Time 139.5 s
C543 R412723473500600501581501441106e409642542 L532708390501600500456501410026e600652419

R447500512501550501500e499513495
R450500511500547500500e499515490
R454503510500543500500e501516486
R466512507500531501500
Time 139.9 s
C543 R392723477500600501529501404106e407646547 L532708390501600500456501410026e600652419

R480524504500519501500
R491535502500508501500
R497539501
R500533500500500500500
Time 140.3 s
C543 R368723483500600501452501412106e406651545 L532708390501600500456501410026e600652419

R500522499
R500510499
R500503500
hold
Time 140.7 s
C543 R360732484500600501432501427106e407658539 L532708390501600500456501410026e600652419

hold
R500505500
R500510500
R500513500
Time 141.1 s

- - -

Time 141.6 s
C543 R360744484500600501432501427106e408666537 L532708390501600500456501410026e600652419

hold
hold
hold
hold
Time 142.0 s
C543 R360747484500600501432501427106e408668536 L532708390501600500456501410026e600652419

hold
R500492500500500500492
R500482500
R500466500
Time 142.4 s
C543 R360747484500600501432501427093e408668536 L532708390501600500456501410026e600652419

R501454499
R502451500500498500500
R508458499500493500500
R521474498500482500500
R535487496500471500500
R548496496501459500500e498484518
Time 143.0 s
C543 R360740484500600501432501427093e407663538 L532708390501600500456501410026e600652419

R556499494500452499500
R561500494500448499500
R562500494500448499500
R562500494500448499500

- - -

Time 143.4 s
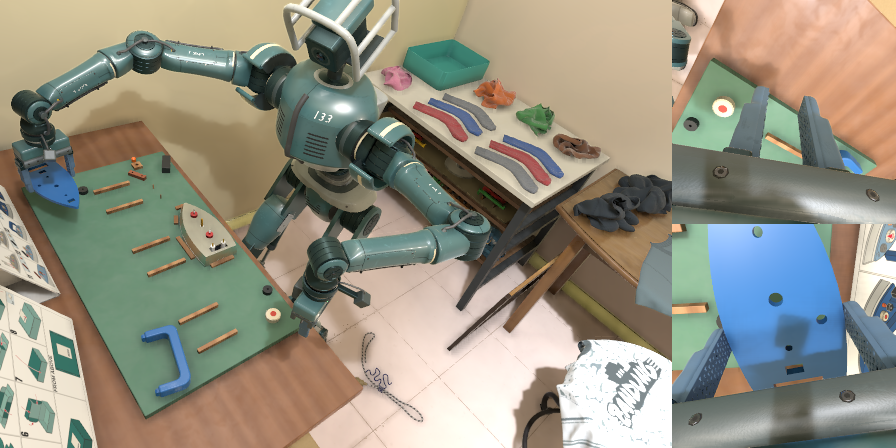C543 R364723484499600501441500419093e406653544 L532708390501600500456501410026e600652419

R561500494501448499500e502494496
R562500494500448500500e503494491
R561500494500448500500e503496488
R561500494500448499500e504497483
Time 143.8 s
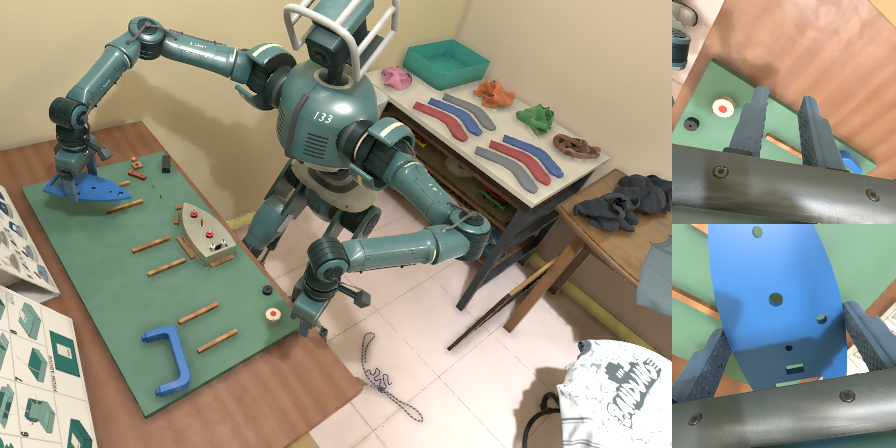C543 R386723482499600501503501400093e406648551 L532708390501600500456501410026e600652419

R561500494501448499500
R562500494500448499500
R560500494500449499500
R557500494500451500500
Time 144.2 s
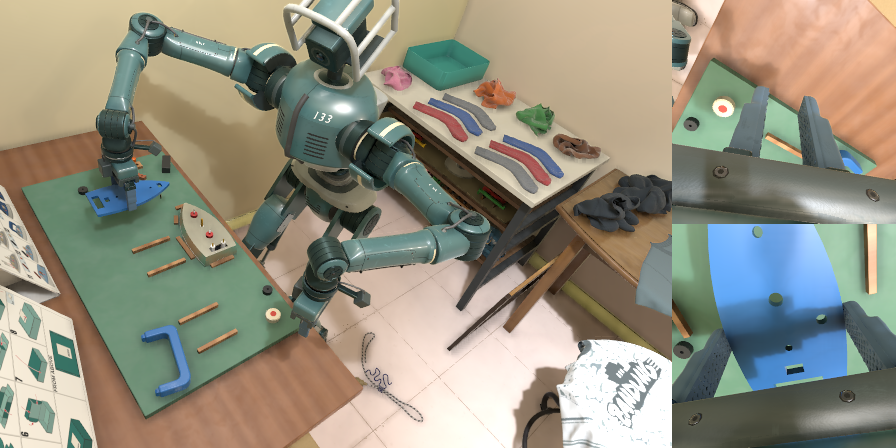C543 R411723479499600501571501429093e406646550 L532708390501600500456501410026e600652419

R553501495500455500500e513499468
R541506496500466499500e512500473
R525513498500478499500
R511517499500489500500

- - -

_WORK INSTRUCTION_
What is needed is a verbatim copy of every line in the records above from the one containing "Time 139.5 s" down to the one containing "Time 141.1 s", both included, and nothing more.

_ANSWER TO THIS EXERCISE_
Time 139.5 s
C543 R412723473500600501581501441106e409642542 L532708390501600500456501410026e600652419

R447500512501550501500e499513495
R450500511500547500500e499515490
R454503510500543500500e501516486
R466512507500531501500
Time 139.9 s
C543 R392723477500600501529501404106e407646547 L532708390501600500456501410026e600652419

R480524504500519501500
R491535502500508501500
R497539501
R500533500500500500500
Time 140.3 s
C543 R368723483500600501452501412106e406651545 L532708390501600500456501410026e600652419

R500522499
R500510499
R500503500
hold
Time 140.7 s
C543 R360732484500600501432501427106e407658539 L532708390501600500456501410026e600652419

hold
R500505500
R500510500
R500513500
Time 141.1 s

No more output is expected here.